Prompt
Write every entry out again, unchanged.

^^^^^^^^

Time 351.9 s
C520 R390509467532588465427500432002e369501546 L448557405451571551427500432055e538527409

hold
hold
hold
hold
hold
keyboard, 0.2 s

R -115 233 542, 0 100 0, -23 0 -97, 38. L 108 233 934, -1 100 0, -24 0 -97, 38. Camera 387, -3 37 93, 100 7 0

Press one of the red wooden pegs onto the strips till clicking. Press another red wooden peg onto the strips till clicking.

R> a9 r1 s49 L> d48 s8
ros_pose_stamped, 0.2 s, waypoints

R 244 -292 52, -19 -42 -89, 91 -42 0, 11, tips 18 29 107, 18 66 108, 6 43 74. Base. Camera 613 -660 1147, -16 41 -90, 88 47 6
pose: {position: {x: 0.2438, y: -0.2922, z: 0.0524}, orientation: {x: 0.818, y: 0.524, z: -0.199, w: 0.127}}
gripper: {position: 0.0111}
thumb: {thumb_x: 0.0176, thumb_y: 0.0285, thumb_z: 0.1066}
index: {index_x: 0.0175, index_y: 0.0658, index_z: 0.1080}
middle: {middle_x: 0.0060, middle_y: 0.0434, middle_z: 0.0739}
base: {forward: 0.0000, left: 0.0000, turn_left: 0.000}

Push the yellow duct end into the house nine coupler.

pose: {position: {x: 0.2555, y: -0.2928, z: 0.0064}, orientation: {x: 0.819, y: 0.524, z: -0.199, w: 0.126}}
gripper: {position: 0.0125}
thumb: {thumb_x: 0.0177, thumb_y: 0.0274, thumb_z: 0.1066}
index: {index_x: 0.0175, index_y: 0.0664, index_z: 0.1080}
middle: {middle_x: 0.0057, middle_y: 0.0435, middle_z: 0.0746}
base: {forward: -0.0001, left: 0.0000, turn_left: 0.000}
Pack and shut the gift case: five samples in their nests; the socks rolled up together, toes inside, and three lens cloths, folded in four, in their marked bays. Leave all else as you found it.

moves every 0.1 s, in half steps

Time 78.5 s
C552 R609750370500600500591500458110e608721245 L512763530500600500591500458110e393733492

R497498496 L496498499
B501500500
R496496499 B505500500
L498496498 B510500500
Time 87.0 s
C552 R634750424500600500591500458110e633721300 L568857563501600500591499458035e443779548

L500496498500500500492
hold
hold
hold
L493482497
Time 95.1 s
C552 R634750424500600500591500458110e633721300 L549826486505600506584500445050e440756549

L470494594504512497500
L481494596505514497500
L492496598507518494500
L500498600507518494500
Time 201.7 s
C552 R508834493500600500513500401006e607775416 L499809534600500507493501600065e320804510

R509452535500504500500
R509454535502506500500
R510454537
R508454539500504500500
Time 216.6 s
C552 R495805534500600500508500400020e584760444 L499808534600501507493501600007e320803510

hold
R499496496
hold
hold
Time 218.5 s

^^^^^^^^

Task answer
Time 351.9 s
C520 R390509467532588465427500432002e369501546 L448557405451571551427500432055e538527409

hold
hold
hold
hold
hold
keyboard, 0.2 s

R -115 233 542, 0 100 0, -23 0 -97, 38. L 108 233 934, -1 100 0, -24 0 -97, 38. Camera 387, -3 37 93, 100 7 0

Press one of the red wooden pegs onto the strips till clicking. Press another red wooden peg onto the strips till clicking.

R> a9 r1 s49 L> d48 s8
ros_pose_stamped, 0.2 s, waypoints

R 244 -292 52, -19 -42 -89, 91 -42 0, 11, tips 18 29 107, 18 66 108, 6 43 74. Base. Camera 613 -660 1147, -16 41 -90, 88 47 6
pose: {position: {x: 0.2438, y: -0.2922, z: 0.0524}, orientation: {x: 0.818, y: 0.524, z: -0.199, w: 0.127}}
gripper: {position: 0.0111}
thumb: {thumb_x: 0.0176, thumb_y: 0.0285, thumb_z: 0.1066}
index: {index_x: 0.0175, index_y: 0.0658, index_z: 0.1080}
middle: {middle_x: 0.0060, middle_y: 0.0434, middle_z: 0.0739}
base: {forward: 0.0000, left: 0.0000, turn_left: 0.000}

Push the yellow duct end into the house nine coupler.

pose: {position: {x: 0.2555, y: -0.2928, z: 0.0064}, orientation: {x: 0.819, y: 0.524, z: -0.199, w: 0.126}}
gripper: {position: 0.0125}
thumb: {thumb_x: 0.0177, thumb_y: 0.0274, thumb_z: 0.1066}
index: {index_x: 0.0175, index_y: 0.0664, index_z: 0.1080}
middle: {middle_x: 0.0057, middle_y: 0.0435, middle_z: 0.0746}
base: {forward: -0.0001, left: 0.0000, turn_left: 0.000}
Pack and shut the gift case: five samples in their nests; the socks rolled up together, toes inside, and three lens cloths, folded in four, in their marked bays. Leave all else as you found it.

moves every 0.1 s, in half steps

Time 78.5 s
C552 R609750370500600500591500458110e608721245 L512763530500600500591500458110e393733492

R497498496 L496498499
B501500500
R496496499 B505500500
L498496498 B510500500
Time 87.0 s
C552 R634750424500600500591500458110e633721300 L568857563501600500591499458035e443779548

L500496498500500500492
hold
hold
hold
L493482497
Time 95.1 s
C552 R634750424500600500591500458110e633721300 L549826486505600506584500445050e440756549

L470494594504512497500
L481494596505514497500
L492496598507518494500
L500498600507518494500
Time 201.7 s
C552 R508834493500600500513500401006e607775416 L499809534600500507493501600065e320804510

R509452535500504500500
R509454535502506500500
R510454537
R508454539500504500500
Time 216.6 s
C552 R495805534500600500508500400020e584760444 L499808534600501507493501600007e320803510

hold
R499496496
hold
hold
Time 218.5 s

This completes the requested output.